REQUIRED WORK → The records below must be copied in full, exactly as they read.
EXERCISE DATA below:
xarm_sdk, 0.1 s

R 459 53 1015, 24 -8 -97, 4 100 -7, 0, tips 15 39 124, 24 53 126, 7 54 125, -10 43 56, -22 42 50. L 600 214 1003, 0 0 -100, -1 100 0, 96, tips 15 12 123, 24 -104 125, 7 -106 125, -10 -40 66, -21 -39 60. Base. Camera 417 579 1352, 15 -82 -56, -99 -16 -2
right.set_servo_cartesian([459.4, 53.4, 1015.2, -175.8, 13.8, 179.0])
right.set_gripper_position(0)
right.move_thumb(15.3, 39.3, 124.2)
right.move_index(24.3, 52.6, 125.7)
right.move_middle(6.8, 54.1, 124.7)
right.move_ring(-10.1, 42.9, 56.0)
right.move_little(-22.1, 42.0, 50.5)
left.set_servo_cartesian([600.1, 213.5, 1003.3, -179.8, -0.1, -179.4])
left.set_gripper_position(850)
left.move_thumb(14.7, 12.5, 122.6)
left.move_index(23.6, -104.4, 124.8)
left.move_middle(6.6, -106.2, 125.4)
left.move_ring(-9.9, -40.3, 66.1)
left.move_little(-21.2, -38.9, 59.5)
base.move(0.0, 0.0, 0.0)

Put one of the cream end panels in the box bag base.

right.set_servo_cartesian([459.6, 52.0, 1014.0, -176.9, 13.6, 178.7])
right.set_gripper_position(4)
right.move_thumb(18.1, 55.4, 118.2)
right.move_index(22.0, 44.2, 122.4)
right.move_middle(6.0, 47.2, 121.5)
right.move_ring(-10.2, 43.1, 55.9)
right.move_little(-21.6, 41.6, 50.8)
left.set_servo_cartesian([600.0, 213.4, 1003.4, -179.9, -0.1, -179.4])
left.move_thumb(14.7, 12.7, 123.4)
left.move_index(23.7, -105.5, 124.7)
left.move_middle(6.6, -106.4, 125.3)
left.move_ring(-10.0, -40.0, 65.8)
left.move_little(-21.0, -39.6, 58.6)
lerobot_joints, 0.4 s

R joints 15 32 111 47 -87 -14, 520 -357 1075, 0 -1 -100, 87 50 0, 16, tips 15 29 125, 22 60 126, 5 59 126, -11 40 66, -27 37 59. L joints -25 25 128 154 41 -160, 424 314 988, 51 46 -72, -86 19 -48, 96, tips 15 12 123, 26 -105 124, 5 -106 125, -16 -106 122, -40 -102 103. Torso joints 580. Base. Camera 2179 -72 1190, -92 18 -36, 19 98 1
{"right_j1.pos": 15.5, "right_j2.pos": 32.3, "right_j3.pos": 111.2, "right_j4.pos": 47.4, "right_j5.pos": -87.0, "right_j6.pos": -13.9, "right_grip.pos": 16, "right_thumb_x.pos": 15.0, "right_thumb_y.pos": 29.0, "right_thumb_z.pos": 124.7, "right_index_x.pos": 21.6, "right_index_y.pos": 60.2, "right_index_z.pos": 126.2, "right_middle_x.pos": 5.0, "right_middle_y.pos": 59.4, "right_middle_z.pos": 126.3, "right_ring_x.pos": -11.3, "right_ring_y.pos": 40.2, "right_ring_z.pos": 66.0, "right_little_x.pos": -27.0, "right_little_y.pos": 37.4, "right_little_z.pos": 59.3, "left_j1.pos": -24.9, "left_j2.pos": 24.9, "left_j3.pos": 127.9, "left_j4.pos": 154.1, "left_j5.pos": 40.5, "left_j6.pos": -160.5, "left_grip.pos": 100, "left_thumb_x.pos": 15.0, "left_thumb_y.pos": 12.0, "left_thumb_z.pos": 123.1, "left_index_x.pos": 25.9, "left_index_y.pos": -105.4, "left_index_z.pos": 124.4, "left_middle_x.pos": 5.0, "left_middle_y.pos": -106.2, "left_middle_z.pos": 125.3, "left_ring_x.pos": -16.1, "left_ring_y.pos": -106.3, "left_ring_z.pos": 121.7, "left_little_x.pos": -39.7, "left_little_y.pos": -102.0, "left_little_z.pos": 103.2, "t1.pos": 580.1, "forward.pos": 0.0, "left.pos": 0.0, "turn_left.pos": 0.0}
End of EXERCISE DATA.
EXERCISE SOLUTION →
xarm_sdk, 0.1 s

R 459 53 1015, 24 -8 -97, 4 100 -7, 0, tips 15 39 124, 24 53 126, 7 54 125, -10 43 56, -22 42 50. L 600 214 1003, 0 0 -100, -1 100 0, 96, tips 15 12 123, 24 -104 125, 7 -106 125, -10 -40 66, -21 -39 60. Base. Camera 417 579 1352, 15 -82 -56, -99 -16 -2
right.set_servo_cartesian([459.4, 53.4, 1015.2, -175.8, 13.8, 179.0])
right.set_gripper_position(0)
right.move_thumb(15.3, 39.3, 124.2)
right.move_index(24.3, 52.6, 125.7)
right.move_middle(6.8, 54.1, 124.7)
right.move_ring(-10.1, 42.9, 56.0)
right.move_little(-22.1, 42.0, 50.5)
left.set_servo_cartesian([600.1, 213.5, 1003.3, -179.8, -0.1, -179.4])
left.set_gripper_position(850)
left.move_thumb(14.7, 12.5, 122.6)
left.move_index(23.6, -104.4, 124.8)
left.move_middle(6.6, -106.2, 125.4)
left.move_ring(-9.9, -40.3, 66.1)
left.move_little(-21.2, -38.9, 59.5)
base.move(0.0, 0.0, 0.0)

Put one of the cream end panels in the box bag base.

right.set_servo_cartesian([459.6, 52.0, 1014.0, -176.9, 13.6, 178.7])
right.set_gripper_position(4)
right.move_thumb(18.1, 55.4, 118.2)
right.move_index(22.0, 44.2, 122.4)
right.move_middle(6.0, 47.2, 121.5)
right.move_ring(-10.2, 43.1, 55.9)
right.move_little(-21.6, 41.6, 50.8)
left.set_servo_cartesian([600.0, 213.4, 1003.4, -179.9, -0.1, -179.4])
left.move_thumb(14.7, 12.7, 123.4)
left.move_index(23.7, -105.5, 124.7)
left.move_middle(6.6, -106.4, 125.3)
left.move_ring(-10.0, -40.0, 65.8)
left.move_little(-21.0, -39.6, 58.6)
lerobot_joints, 0.4 s

R joints 15 32 111 47 -87 -14, 520 -357 1075, 0 -1 -100, 87 50 0, 16, tips 15 29 125, 22 60 126, 5 59 126, -11 40 66, -27 37 59. L joints -25 25 128 154 41 -160, 424 314 988, 51 46 -72, -86 19 -48, 96, tips 15 12 123, 26 -105 124, 5 -106 125, -16 -106 122, -40 -102 103. Torso joints 580. Base. Camera 2179 -72 1190, -92 18 -36, 19 98 1
{"right_j1.pos": 15.5, "right_j2.pos": 32.3, "right_j3.pos": 111.2, "right_j4.pos": 47.4, "right_j5.pos": -87.0, "right_j6.pos": -13.9, "right_grip.pos": 16, "right_thumb_x.pos": 15.0, "right_thumb_y.pos": 29.0, "right_thumb_z.pos": 124.7, "right_index_x.pos": 21.6, "right_index_y.pos": 60.2, "right_index_z.pos": 126.2, "right_middle_x.pos": 5.0, "right_middle_y.pos": 59.4, "right_middle_z.pos": 126.3, "right_ring_x.pos": -11.3, "right_ring_y.pos": 40.2, "right_ring_z.pos": 66.0, "right_little_x.pos": -27.0, "right_little_y.pos": 37.4, "right_little_z.pos": 59.3, "left_j1.pos": -24.9, "left_j2.pos": 24.9, "left_j3.pos": 127.9, "left_j4.pos": 154.1, "left_j5.pos": 40.5, "left_j6.pos": -160.5, "left_grip.pos": 100, "left_thumb_x.pos": 15.0, "left_thumb_y.pos": 12.0, "left_thumb_z.pos": 123.1, "left_index_x.pos": 25.9, "left_index_y.pos": -105.4, "left_index_z.pos": 124.4, "left_middle_x.pos": 5.0, "left_middle_y.pos": -106.2, "left_middle_z.pos": 125.3, "left_ring_x.pos": -16.1, "left_ring_y.pos": -106.3, "left_ring_z.pos": 121.7, "left_little_x.pos": -39.7, "left_little_y.pos": -102.0, "left_little_z.pos": 103.2, "t1.pos": 580.1, "forward.pos": 0.0, "left.pos": 0.0, "turn_left.pos": 0.0}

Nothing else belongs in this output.